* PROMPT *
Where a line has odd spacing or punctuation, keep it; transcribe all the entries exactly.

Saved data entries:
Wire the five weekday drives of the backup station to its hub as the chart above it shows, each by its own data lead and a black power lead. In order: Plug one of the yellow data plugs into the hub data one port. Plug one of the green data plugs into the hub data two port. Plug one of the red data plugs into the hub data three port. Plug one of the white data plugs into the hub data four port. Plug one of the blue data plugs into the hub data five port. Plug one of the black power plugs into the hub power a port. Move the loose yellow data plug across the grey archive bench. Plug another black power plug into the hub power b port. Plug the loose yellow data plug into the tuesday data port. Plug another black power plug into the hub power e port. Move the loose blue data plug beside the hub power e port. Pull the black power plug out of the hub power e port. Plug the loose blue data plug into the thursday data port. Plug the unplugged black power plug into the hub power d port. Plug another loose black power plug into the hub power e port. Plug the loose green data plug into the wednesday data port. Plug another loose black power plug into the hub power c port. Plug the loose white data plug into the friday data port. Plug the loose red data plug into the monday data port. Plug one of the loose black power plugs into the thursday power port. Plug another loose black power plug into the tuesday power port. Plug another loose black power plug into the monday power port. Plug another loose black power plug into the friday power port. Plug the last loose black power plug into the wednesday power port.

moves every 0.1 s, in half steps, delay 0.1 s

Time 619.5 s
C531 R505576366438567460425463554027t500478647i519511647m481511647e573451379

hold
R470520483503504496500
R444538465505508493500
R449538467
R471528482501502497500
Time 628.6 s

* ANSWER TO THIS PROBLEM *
Wire the five weekday drives of the backup station to its hub as the chart above it shows, each by its own data lead and a black power lead. In order: Plug one of the yellow data plugs into the hub data one port. Plug one of the green data plugs into the hub data two port. Plug one of the red data plugs into the hub data three port. Plug one of the white data plugs into the hub data four port. Plug one of the blue data plugs into the hub data five port. Plug one of the black power plugs into the hub power a port. Move the loose yellow data plug across the grey archive bench. Plug another black power plug into the hub power b port. Plug the loose yellow data plug into the tuesday data port. Plug another black power plug into the hub power e port. Move the loose blue data plug beside the hub power e port. Pull the black power plug out of the hub power e port. Plug the loose blue data plug into the thursday data port. Plug the unplugged black power plug into the hub power d port. Plug another loose black power plug into the hub power e port. Plug the loose green data plug into the wednesday data port. Plug another loose black power plug into the hub power c port. Plug the loose white data plug into the friday data port. Plug the loose red data plug into the monday data port. Plug one of the loose black power plugs into the thursday power port. Plug another loose black power plug into the tuesday power port. Plug another loose black power plug into the monday power port. Plug another loose black power plug into the friday power port. Plug the last loose black power plug into the wednesday power port.

moves every 0.1 s, in half steps, delay 0.1 s

Time 619.5 s
C531 R505576366438567460425463554027t500478647i519511647m481511647e573451379

hold
R470520483503504496500
R444538465505508493500
R449538467
R471528482501502497500
Time 628.6 s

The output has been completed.